Keywords: Plasmodium knowlesi, monkey, parasite, malaria
Background
In recent years, a fifth Plasmodium species, ie, P. knowlesi, has been identified as an invasive pathogen in humans,1 and cases of P. knowlesi infection have been concentrated in southeast Asian countries.2,3 We recently found that the prevalence of P. knowlesi in the border area between China and Myanmar was more than 20% in malaria-infected patients, and the parasite was frequently found in coinfection with either P. falciparum or P. vivax.4
Currently, species identification of P. knowlesi and differentiation from other malarial parasites has relied mainly on polymerase chain reaction (PCR) amplification of 18S SSU rRNA genes.1,5 Studies have indicated that it is difficult to differentiate P. knowlesi from other parasites by examination of blood smears.6 Further, apart from P. knowlesi, Hepatocystis species have been reported to be common pathogens in macaque monkeys.7–9 The genus of blood-parasitizing hemosporines (family Plasmodiidae) features gametocytes in red cells and cyst-like exoerythrocytic schizonts in the liver parenchyma. These are parasitic in old world primates, bats, and squirrels, but not in domestic animals.7 Hepatocystis species are transmitted by biting Culicoides species, such as C. adersi.8,9 Escalante et al first identified a species of Hepatocystis in a phylogeny of malarial parasites and found it clustered within the primate Plasmodium.10 Perkins and Schall suggested that Hepatocystis shared a common ancestor closer to primate malaria parasites than to avian parasites.11 Infected animals are asymptomatic and do not experience hemolysis.12 It was reported that Hepatocystis parasites do not produce the cyclical fever spikes typical of malaria in humans, but do cause anemia and visible merocyst formation, followed by scarring in the liver.7,13 Thus, it is clinically important to differentiate Hepatocystis parasites from other malaria parasites in both natural hosts and humans, for clinical diagnosis as well as for epidemiological clarification.

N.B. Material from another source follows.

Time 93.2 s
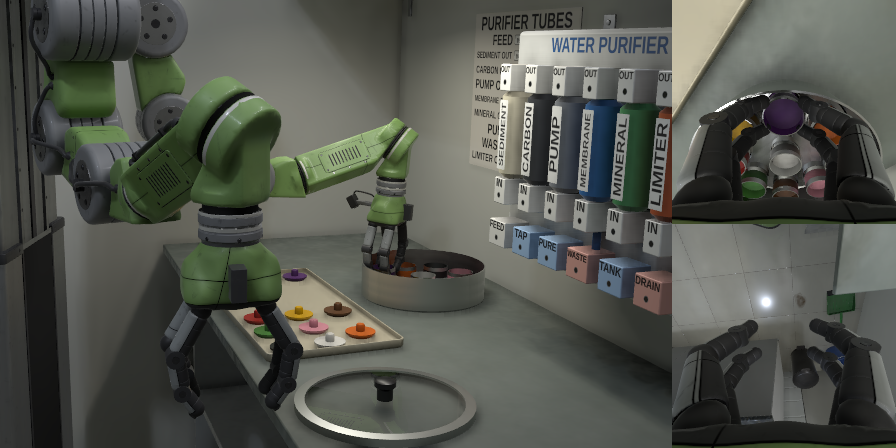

Systematic molecular studies provide an independent source of evidence for elucidating the origin of parasites. Studies found that partial gene conversion occurs among nonhomologous copies of the 18S SSU rRNA genes that are expressed during different parasite stages, which can generate misleading phylogenetic results.14 To overcome this limitation, we studied the cytochrome b gene independent of the mitochondrial genome, which is evolutionarily conserved.15 In this study, we investigated possible infection of Plasmodium parasite in macaque monkeys using a combination of PCR amplification and sequencing.
Materials and methods
Blood samples
Forty-five blood samples from macaque monkeys were collected in the border area between China and Myanmar. A 20–50 µL drop of finger-prick blood was spotted directly onto premarked filter paper which was allowed to dry in air and was then stored individually in plastic bags. A blood smear was made for each monkey and stained using Geimsa solution followed by microscopy. The study was performed with permission from the ethics committee of the Institute for Parasitic Disease Control of Yunnan province and the local administration authority in Myanmar.
DNA extraction
DNA templates were prepared from whole blood spots on filter paper according to a previously reported method.16 Each filter paper punch was soaked in 125 µL of methanol. After incubation at room temperature for 15 minutes, the methanol was removed and the samples were dried before adding 65 µL of distilled water. The punches were mashed using a new pipette tip for each punch and heated at 97°C for 15 minutes to elute the DNA.
PCR amplification of 18S SSU rRNA gene
The DNA samples were initially analyzed using specific nested PCR assays as described elsewhere.5 The first PCR amplification (nest 1) using Plasmodium genus-specific primers for each sample was carried out in a 50 µL reaction mixture containing 2.5 mM of each primer (rPLU1 and rPLU5), 1 × PCR buffer, 2.5 mM of each dNTP, 1.25 U of Taq DNA polymerase (Promega, Madison, WI) and 0.5 µg of DNA template. Two microliters of nest 1 amplification was used as the template DNA in the second PCR amplification (nest 2) using the self-designed primers (CHN18-R 5′-TAA GGA TAA CTA CGG AAA AGC TGT-3′ and CHN18-F 5′-AAG ATT ACG ACG GTA TCT GA-3′). The PCR conditions were 4 minutes at 94°C, 30 seconds at 94°C, 30 seconds at 58°C, one minute at 72°C for 36 cycles, and a final 10-minute extension at 72°C. Amplicons were examined by 1% agarose gel electrophoresis and ethidium bromide staining.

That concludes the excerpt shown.